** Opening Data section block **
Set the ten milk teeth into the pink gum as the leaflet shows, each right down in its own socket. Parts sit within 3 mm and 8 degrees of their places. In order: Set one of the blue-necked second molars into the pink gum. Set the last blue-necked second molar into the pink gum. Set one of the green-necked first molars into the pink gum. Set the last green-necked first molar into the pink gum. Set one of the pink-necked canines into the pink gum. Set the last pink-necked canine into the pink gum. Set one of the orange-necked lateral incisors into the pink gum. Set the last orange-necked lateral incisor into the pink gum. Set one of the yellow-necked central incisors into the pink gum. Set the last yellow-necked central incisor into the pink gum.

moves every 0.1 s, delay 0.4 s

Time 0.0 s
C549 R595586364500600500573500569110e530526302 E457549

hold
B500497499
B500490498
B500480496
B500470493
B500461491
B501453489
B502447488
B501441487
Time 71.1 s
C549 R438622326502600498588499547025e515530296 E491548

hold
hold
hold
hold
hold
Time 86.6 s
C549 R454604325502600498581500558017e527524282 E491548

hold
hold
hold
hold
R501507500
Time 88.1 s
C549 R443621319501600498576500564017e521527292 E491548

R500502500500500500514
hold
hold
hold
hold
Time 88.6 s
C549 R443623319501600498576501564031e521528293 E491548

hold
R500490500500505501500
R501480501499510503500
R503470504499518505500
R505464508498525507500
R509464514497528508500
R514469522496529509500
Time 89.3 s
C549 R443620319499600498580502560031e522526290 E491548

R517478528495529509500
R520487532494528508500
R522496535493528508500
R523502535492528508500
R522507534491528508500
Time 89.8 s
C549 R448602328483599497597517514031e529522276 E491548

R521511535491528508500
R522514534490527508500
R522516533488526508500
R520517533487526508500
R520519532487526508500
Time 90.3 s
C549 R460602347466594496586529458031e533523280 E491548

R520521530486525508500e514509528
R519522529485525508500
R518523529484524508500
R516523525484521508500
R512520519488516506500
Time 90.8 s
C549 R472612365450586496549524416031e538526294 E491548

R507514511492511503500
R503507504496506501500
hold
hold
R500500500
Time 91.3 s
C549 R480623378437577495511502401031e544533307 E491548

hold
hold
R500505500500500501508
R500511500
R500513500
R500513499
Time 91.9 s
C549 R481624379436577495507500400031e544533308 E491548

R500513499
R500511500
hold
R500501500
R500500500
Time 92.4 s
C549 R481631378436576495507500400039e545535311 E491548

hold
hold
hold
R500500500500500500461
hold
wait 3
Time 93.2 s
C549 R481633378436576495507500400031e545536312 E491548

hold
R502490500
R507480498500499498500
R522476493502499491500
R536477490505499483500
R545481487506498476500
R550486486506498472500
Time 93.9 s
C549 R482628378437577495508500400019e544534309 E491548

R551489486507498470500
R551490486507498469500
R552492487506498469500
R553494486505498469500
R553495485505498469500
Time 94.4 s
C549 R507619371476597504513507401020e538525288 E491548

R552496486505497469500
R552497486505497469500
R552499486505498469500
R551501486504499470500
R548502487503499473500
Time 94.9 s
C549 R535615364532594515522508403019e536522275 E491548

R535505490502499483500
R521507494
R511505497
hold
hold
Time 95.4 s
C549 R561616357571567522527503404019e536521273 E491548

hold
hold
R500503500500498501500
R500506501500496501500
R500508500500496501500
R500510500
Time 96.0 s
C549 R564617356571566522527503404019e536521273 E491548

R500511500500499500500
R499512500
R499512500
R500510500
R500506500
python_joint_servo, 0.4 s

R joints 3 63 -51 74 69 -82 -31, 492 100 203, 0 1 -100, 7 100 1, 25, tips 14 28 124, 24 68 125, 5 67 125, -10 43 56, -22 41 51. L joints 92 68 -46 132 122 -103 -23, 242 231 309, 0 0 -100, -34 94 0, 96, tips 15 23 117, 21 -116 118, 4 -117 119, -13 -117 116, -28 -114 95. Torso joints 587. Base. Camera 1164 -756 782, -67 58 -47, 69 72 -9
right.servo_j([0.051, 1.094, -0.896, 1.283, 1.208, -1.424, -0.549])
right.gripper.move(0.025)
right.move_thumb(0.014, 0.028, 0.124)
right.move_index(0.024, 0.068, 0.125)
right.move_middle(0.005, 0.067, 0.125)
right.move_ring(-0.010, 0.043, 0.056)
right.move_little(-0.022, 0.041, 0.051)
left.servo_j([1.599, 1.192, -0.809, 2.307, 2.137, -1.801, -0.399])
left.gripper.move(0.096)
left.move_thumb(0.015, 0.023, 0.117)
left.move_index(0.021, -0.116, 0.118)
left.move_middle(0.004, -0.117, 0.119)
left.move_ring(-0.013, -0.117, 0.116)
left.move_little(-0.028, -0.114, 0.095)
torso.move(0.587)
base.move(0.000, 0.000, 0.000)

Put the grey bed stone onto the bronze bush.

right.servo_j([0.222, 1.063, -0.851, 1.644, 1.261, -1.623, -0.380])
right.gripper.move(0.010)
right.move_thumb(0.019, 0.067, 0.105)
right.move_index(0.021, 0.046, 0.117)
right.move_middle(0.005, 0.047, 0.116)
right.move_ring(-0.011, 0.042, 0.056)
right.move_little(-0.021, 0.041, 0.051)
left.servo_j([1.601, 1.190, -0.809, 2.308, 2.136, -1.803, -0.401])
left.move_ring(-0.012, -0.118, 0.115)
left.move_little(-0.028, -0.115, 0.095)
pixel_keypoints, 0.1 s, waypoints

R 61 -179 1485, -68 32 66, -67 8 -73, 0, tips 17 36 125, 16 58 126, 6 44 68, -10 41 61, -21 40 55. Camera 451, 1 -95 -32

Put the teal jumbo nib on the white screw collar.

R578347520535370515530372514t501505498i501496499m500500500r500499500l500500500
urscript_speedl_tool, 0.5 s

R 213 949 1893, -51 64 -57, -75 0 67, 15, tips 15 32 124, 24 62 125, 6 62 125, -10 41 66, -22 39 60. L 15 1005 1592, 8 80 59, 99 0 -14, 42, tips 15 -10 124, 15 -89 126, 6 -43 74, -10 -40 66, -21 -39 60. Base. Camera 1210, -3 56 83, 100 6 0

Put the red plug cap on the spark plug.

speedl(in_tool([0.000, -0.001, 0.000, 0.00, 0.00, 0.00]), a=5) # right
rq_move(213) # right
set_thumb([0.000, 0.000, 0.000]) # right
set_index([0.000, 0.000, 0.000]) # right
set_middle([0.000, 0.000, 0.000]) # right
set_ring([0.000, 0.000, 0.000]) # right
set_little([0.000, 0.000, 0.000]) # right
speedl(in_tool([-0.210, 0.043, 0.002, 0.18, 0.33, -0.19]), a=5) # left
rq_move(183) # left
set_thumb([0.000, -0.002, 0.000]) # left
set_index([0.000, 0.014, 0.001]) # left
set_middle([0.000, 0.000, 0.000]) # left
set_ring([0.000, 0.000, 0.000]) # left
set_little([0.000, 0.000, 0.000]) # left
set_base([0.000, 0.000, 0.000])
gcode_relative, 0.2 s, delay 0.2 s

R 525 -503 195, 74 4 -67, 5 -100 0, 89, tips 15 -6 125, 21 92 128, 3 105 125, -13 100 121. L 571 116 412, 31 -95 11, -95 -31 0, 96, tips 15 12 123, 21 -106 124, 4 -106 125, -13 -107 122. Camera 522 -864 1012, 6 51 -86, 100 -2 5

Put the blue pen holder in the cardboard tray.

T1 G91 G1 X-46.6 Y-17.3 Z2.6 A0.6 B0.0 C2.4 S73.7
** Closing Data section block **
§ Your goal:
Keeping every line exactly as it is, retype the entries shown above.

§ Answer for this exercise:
Set the ten milk teeth into the pink gum as the leaflet shows, each right down in its own socket. Parts sit within 3 mm and 8 degrees of their places. In order: Set one of the blue-necked second molars into the pink gum. Set the last blue-necked second molar into the pink gum. Set one of the green-necked first molars into the pink gum. Set the last green-necked first molar into the pink gum. Set one of the pink-necked canines into the pink gum. Set the last pink-necked canine into the pink gum. Set one of the orange-necked lateral incisors into the pink gum. Set the last orange-necked lateral incisor into the pink gum. Set one of the yellow-necked central incisors into the pink gum. Set the last yellow-necked central incisor into the pink gum.

moves every 0.1 s, delay 0.4 s

Time 0.0 s
C549 R595586364500600500573500569110e530526302 E457549

hold
B500497499
B500490498
B500480496
B500470493
B500461491
B501453489
B502447488
B501441487
Time 71.1 s
C549 R438622326502600498588499547025e515530296 E491548

hold
hold
hold
hold
hold
Time 86.6 s
C549 R454604325502600498581500558017e527524282 E491548

hold
hold
hold
hold
R501507500
Time 88.1 s
C549 R443621319501600498576500564017e521527292 E491548

R500502500500500500514
hold
hold
hold
hold
Time 88.6 s
C549 R443623319501600498576501564031e521528293 E491548

hold
R500490500500505501500
R501480501499510503500
R503470504499518505500
R505464508498525507500
R509464514497528508500
R514469522496529509500
Time 89.3 s
C549 R443620319499600498580502560031e522526290 E491548

R517478528495529509500
R520487532494528508500
R522496535493528508500
R523502535492528508500
R522507534491528508500
Time 89.8 s
C549 R448602328483599497597517514031e529522276 E491548

R521511535491528508500
R522514534490527508500
R522516533488526508500
R520517533487526508500
R520519532487526508500
Time 90.3 s
C549 R460602347466594496586529458031e533523280 E491548

R520521530486525508500e514509528
R519522529485525508500
R518523529484524508500
R516523525484521508500
R512520519488516506500
Time 90.8 s
C549 R472612365450586496549524416031e538526294 E491548

R507514511492511503500
R503507504496506501500
hold
hold
R500500500
Time 91.3 s
C549 R480623378437577495511502401031e544533307 E491548

hold
hold
R500505500500500501508
R500511500
R500513500
R500513499
Time 91.9 s
C549 R481624379436577495507500400031e544533308 E491548

R500513499
R500511500
hold
R500501500
R500500500
Time 92.4 s
C549 R481631378436576495507500400039e545535311 E491548

hold
hold
hold
R500500500500500500461
hold
wait 3
Time 93.2 s
C549 R481633378436576495507500400031e545536312 E491548

hold
R502490500
R507480498500499498500
R522476493502499491500
R536477490505499483500
R545481487506498476500
R550486486506498472500
Time 93.9 s
C549 R482628378437577495508500400019e544534309 E491548

R551489486507498470500
R551490486507498469500
R552492487506498469500
R553494486505498469500
R553495485505498469500
Time 94.4 s
C549 R507619371476597504513507401020e538525288 E491548

R552496486505497469500
R552497486505497469500
R552499486505498469500
R551501486504499470500
R548502487503499473500
Time 94.9 s
C549 R535615364532594515522508403019e536522275 E491548

R535505490502499483500
R521507494
R511505497
hold
hold
Time 95.4 s
C549 R561616357571567522527503404019e536521273 E491548

hold
hold
R500503500500498501500
R500506501500496501500
R500508500500496501500
R500510500
Time 96.0 s
C549 R564617356571566522527503404019e536521273 E491548

R500511500500499500500
R499512500
R499512500
R500510500
R500506500
python_joint_servo, 0.4 s

R joints 3 63 -51 74 69 -82 -31, 492 100 203, 0 1 -100, 7 100 1, 25, tips 14 28 124, 24 68 125, 5 67 125, -10 43 56, -22 41 51. L joints 92 68 -46 132 122 -103 -23, 242 231 309, 0 0 -100, -34 94 0, 96, tips 15 23 117, 21 -116 118, 4 -117 119, -13 -117 116, -28 -114 95. Torso joints 587. Base. Camera 1164 -756 782, -67 58 -47, 69 72 -9
right.servo_j([0.051, 1.094, -0.896, 1.283, 1.208, -1.424, -0.549])
right.gripper.move(0.025)
right.move_thumb(0.014, 0.028, 0.124)
right.move_index(0.024, 0.068, 0.125)
right.move_middle(0.005, 0.067, 0.125)
right.move_ring(-0.010, 0.043, 0.056)
right.move_little(-0.022, 0.041, 0.051)
left.servo_j([1.599, 1.192, -0.809, 2.307, 2.137, -1.801, -0.399])
left.gripper.move(0.096)
left.move_thumb(0.015, 0.023, 0.117)
left.move_index(0.021, -0.116, 0.118)
left.move_middle(0.004, -0.117, 0.119)
left.move_ring(-0.013, -0.117, 0.116)
left.move_little(-0.028, -0.114, 0.095)
torso.move(0.587)
base.move(0.000, 0.000, 0.000)

Put the grey bed stone onto the bronze bush.

right.servo_j([0.222, 1.063, -0.851, 1.644, 1.261, -1.623, -0.380])
right.gripper.move(0.010)
right.move_thumb(0.019, 0.067, 0.105)
right.move_index(0.021, 0.046, 0.117)
right.move_middle(0.005, 0.047, 0.116)
right.move_ring(-0.011, 0.042, 0.056)
right.move_little(-0.021, 0.041, 0.051)
left.servo_j([1.601, 1.190, -0.809, 2.308, 2.136, -1.803, -0.401])
left.move_ring(-0.012, -0.118, 0.115)
left.move_little(-0.028, -0.115, 0.095)
pixel_keypoints, 0.1 s, waypoints

R 61 -179 1485, -68 32 66, -67 8 -73, 0, tips 17 36 125, 16 58 126, 6 44 68, -10 41 61, -21 40 55. Camera 451, 1 -95 -32

Put the teal jumbo nib on the white screw collar.

R578347520535370515530372514t501505498i501496499m500500500r500499500l500500500
urscript_speedl_tool, 0.5 s

R 213 949 1893, -51 64 -57, -75 0 67, 15, tips 15 32 124, 24 62 125, 6 62 125, -10 41 66, -22 39 60. L 15 1005 1592, 8 80 59, 99 0 -14, 42, tips 15 -10 124, 15 -89 126, 6 -43 74, -10 -40 66, -21 -39 60. Base. Camera 1210, -3 56 83, 100 6 0

Put the red plug cap on the spark plug.

speedl(in_tool([0.000, -0.001, 0.000, 0.00, 0.00, 0.00]), a=5) # right
rq_move(213) # right
set_thumb([0.000, 0.000, 0.000]) # right
set_index([0.000, 0.000, 0.000]) # right
set_middle([0.000, 0.000, 0.000]) # right
set_ring([0.000, 0.000, 0.000]) # right
set_little([0.000, 0.000, 0.000]) # right
speedl(in_tool([-0.210, 0.043, 0.002, 0.18, 0.33, -0.19]), a=5) # left
rq_move(183) # left
set_thumb([0.000, -0.002, 0.000]) # left
set_index([0.000, 0.014, 0.001]) # left
set_middle([0.000, 0.000, 0.000]) # left
set_ring([0.000, 0.000, 0.000]) # left
set_little([0.000, 0.000, 0.000]) # left
set_base([0.000, 0.000, 0.000])
gcode_relative, 0.2 s, delay 0.2 s

R 525 -503 195, 74 4 -67, 5 -100 0, 89, tips 15 -6 125, 21 92 128, 3 105 125, -13 100 121. L 571 116 412, 31 -95 11, -95 -31 0, 96, tips 15 12 123, 21 -106 124, 4 -106 125, -13 -107 122. Camera 522 -864 1012, 6 51 -86, 100 -2 5

Put the blue pen holder in the cardboard tray.

T1 G91 G1 X-46.6 Y-17.3 Z2.6 A0.6 B0.0 C2.4 S73.7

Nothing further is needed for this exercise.